Psychiatric symptoms, inflammatory cytokines and levels of the metabolites will be measured
throughout pregnancy. Additionally, the investigators are gathering placentas at delivery and
determining the degree of inflammation in the tissue in the investigators' laboratory.
Inflammatory biomarkers, antibody titers, and key kynurenine pathway enzymes and metabolites
from pre- and post partum women, placenta, and cord blood will be measured.

Inclusion Criteria

Pre-partum cohort:

- All races and national origins of pregnant females.

- Age 18 and older.

- English speaking.

- Able to give informed consent.

- Able to comply with study procedures.

Exclusion Criteria

Pre-partum cohort:

- Non-pregnant females

- Patients with psychotic symptoms and/or severe cognitive impairment that interfere
with their ability to give informed consent or to complete study assessments.

- Patients that cannot read and write in English as research measures used have only
been validated in English speaking populations.

- Patients that have blood-borne chronic infections including hepatitis B, C, or HIV as
established at routine pregnancy blood screens; they will be excluded as the
laboratory facilities do not approve processing of their tissue for safety reasons.

- Patients who have any schizophrenia spectrum disorder or bipolar disorder type 1
(based on self report and SCID interview); these patients will be excluded as the
neurobiology of these disorders are different from peripartum depression.

- Patients who report ongoing substance abuse or dependence (in the past 3 months).

Inclusion criteria

Post-partum cohort:

- All races and national origins of females who delivered a child vaginally or by
caesarian section up to 6 months prior to enrollment.

- Age 18 and older.

- Edinburgh Perinatal Depression Rating Scale score of 10 and above and/or endorsed
suicide ideation on the CSSRS.

- Depressive symptoms which began or worsened (if already present) during pregnancy or
up to 4 weeks post-partum.

- Able to give informed consent.

- Able to comply with and complete study procedures.

- English speaking.

Exclusion criteria

Post-partum cohort:

- Patients with psychotic symptoms and/or severe cognitive impairment that interfere
with their ability to give informed consent or to complete study assessments.

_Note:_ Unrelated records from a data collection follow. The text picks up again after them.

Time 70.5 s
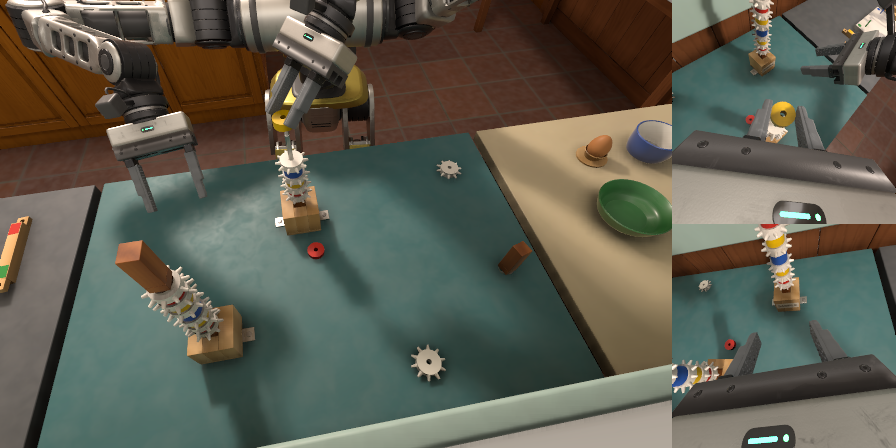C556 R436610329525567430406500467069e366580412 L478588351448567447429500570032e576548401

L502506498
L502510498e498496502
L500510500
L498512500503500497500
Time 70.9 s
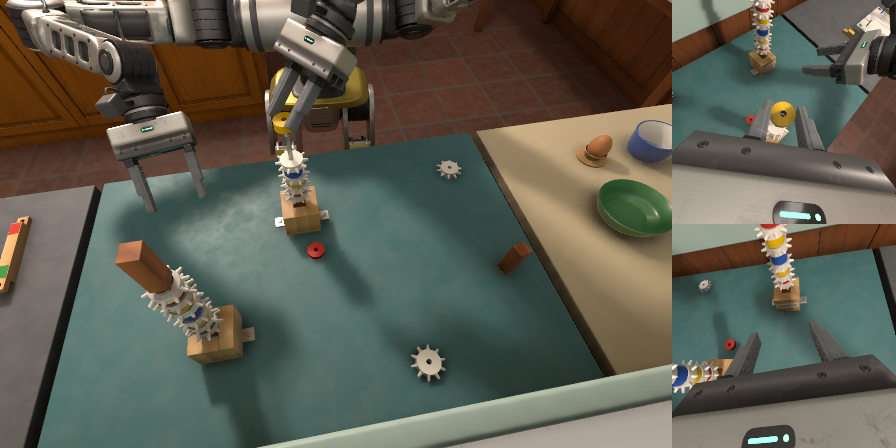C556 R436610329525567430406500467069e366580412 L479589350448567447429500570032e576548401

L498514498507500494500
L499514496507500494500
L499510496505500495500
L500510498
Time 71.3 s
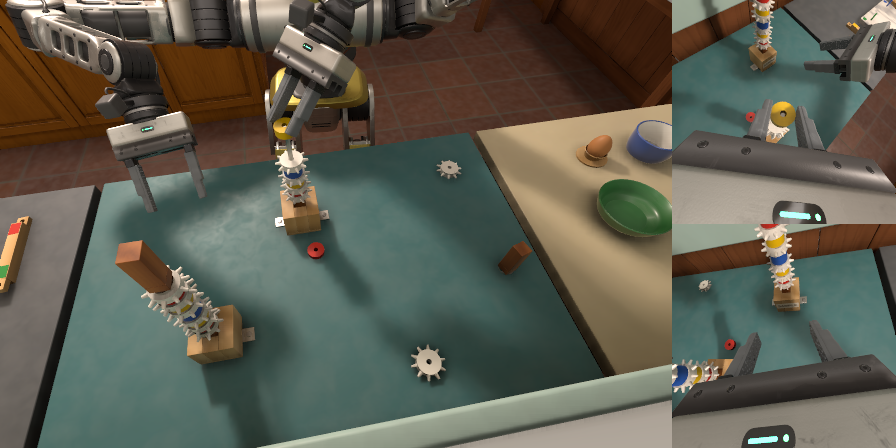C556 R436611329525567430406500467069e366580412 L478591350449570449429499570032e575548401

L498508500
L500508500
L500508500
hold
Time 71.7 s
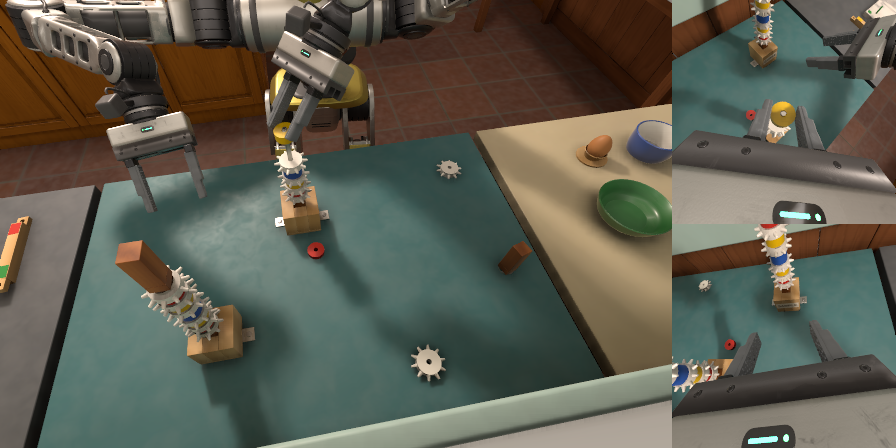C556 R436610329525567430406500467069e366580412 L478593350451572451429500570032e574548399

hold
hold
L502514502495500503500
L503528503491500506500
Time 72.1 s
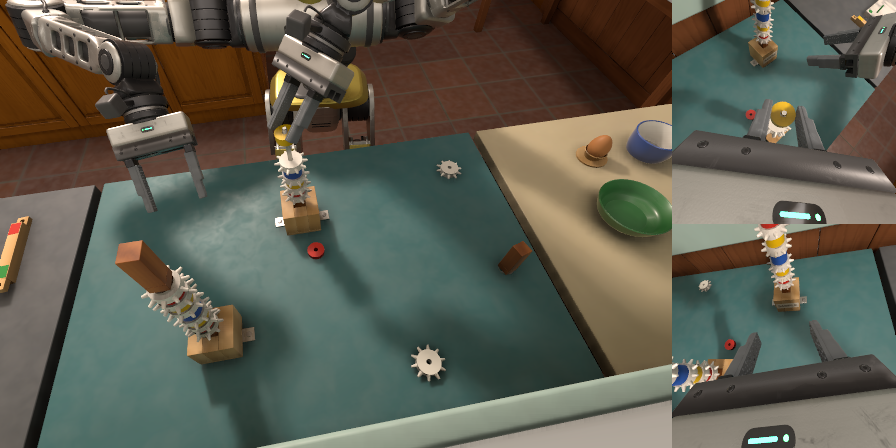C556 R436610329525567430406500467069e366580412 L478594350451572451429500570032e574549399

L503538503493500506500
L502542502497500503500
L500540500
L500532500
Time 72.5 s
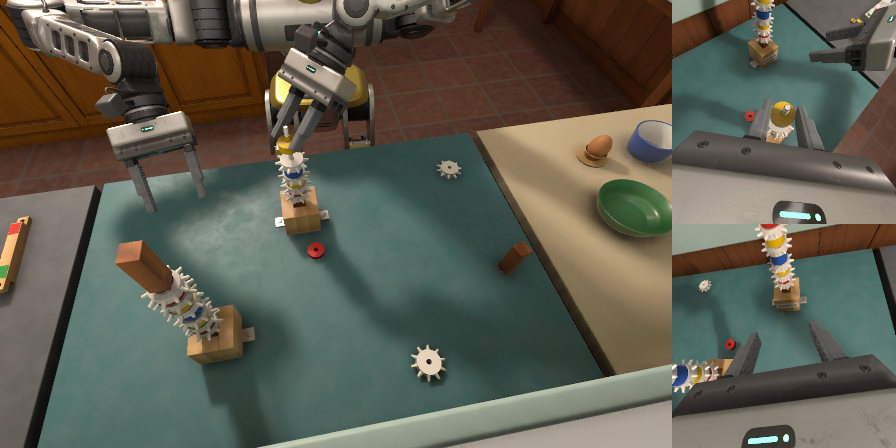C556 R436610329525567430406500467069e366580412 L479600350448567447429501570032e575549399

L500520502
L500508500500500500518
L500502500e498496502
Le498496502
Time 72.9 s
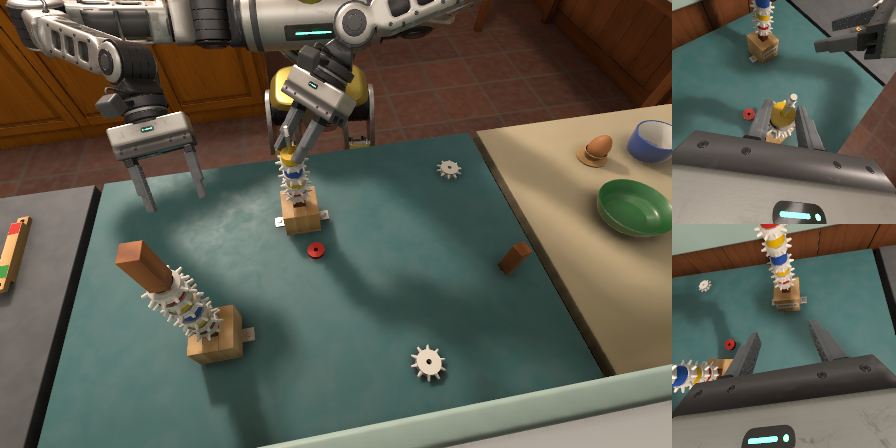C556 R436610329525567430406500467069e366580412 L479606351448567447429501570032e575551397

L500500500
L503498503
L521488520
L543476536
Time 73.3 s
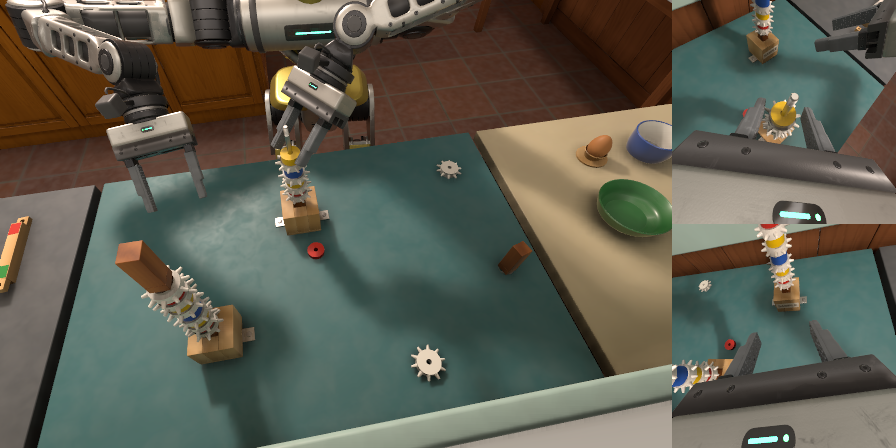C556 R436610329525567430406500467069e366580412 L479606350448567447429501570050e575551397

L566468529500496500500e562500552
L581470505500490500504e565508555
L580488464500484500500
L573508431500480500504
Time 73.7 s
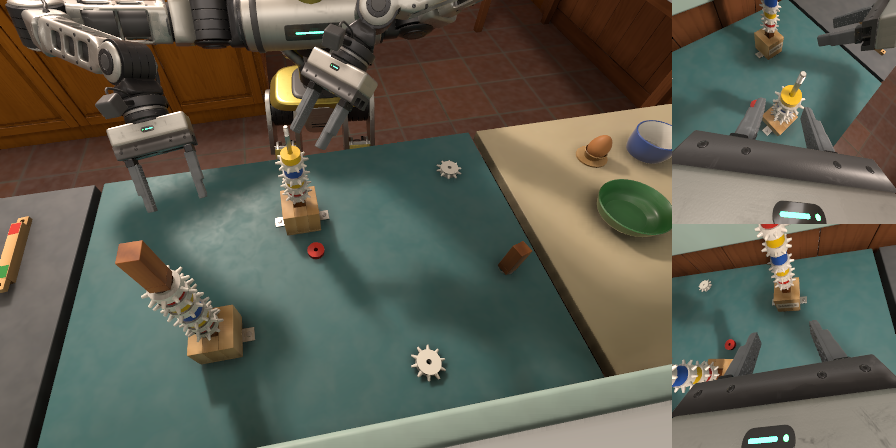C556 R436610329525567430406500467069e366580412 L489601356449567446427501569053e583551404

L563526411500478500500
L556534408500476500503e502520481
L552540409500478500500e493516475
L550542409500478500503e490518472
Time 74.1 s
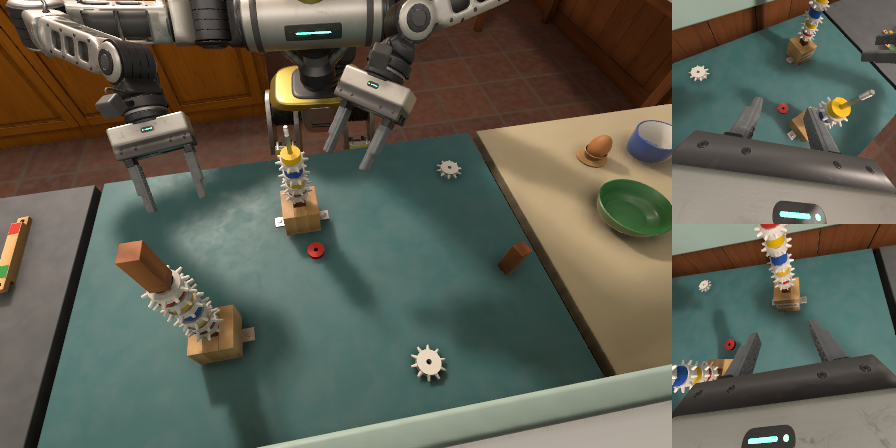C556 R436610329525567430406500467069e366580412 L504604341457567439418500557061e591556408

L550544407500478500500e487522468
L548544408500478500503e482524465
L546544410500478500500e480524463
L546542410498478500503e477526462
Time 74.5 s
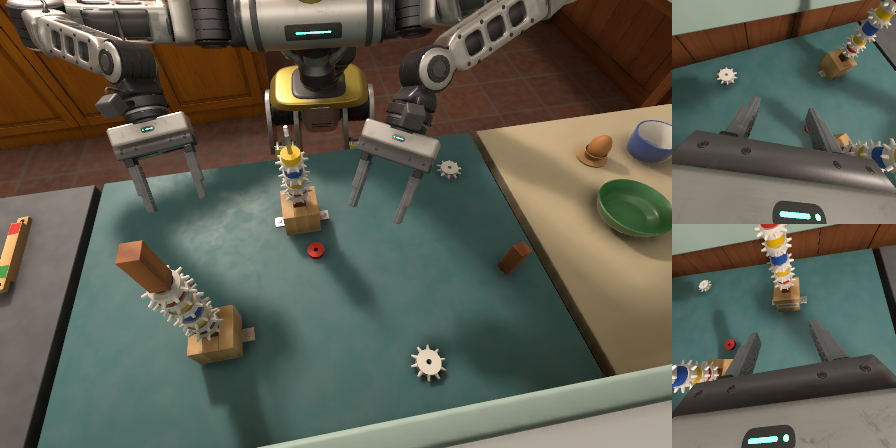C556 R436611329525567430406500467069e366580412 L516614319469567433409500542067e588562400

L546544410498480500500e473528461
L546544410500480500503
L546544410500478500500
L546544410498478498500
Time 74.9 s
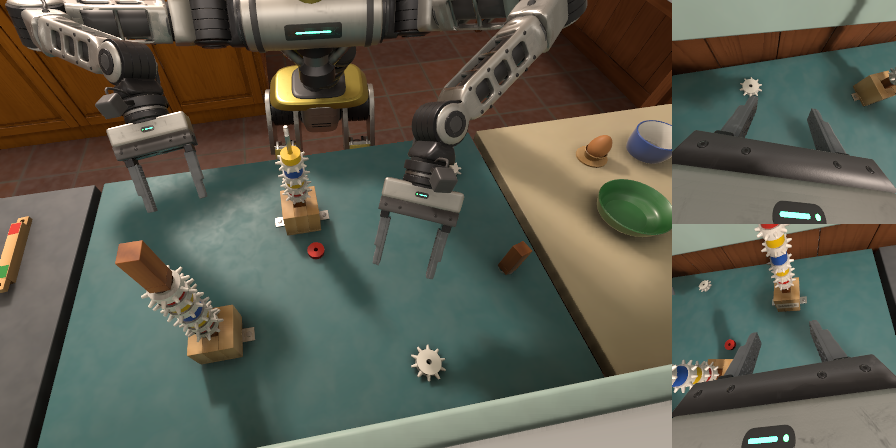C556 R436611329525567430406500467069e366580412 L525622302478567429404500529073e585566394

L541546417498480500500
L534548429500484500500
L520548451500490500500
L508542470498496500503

- Patients who cannot read and write in English as research measures used have only been
validated in English speaking populations.

- Patients that have blood-borne chronic infections including hepatitis B, C, or HIV; as
established at their routine pregnancy blood screens.

- Patients who have any schizophrenia spectrum disorder or bipolar type 1 (based on the
self report and SCID interview).

- Patients who report ongoing substance abuse or dependence (past 3 months).